Crowdfunders Moving In
September saw the arrival of the first crowdfunding facilitating art investment platform, heralding the arrival of the market disrupting power of peer-to-peer and crowdfunding networks. Investors buy shares in 40 percent of a work of art’s projected value. The artist receives a portion of that money to help fund the work through completion, exhibition and eventual sale of the work. When the work is sold, the artist receives 30 percent of the sale price. The rest of the money goes to the investors, less any platform fees. The investment goal of this platform is for investors to make $50 for each $100 invested. Time, of course, will tell to what degree that goal will be met.
For as little as $10 a person can begin investing in art and potentially realizing returns on that investment over time. The potential benefits of this are as much social and cultural as they are financial, encouraging a greater engagement with the world of art in a much wider range of people and investors. This type of investment opportunity benefits not just the investor, but also emerging artists that may not have had access to the financial backing they need to take their talents to the next level.

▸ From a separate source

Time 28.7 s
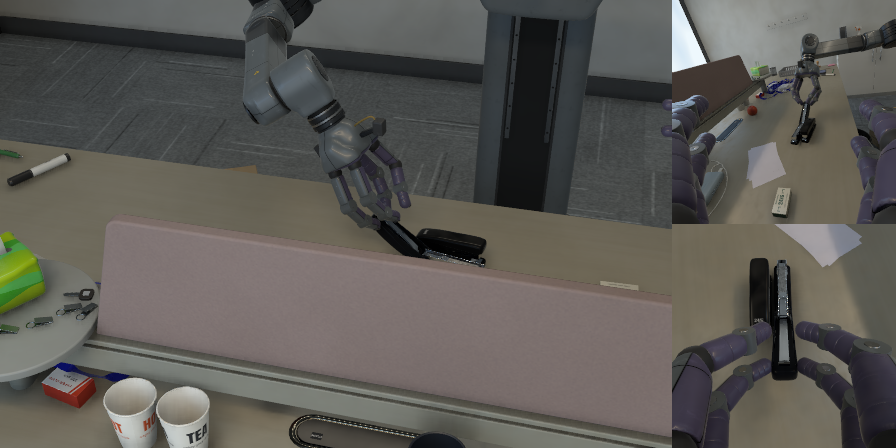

Collect With Diversity In Mind
Diversification helps to reduce risk and opens more income producing options when it comes to rental, leasing and sales options for those who choose direct purchase or group purchasing as a means of investing in art. Spreading your collection over the various classes of art investment helps to insulate you against the risks inherent in more volatile art classes. You may choose to participate in an art investment fund in addition to having your own collection to further diversify your holdings.
Remember, art is a high risk investment and while you can reduce risk, you cannot eliminate it. While there is potential for lucrative returns on art investments, it is also possible that you may never realize any significant monetary return on your investment. Your children may not garner the returns you’d hoped for while assembling your collection. However, investing in art also offers returns beyond dollars and cents. Investing in emerging artists can make a lasting impact on the world of art, expanding it and helping to usher in tomorrow’s masters.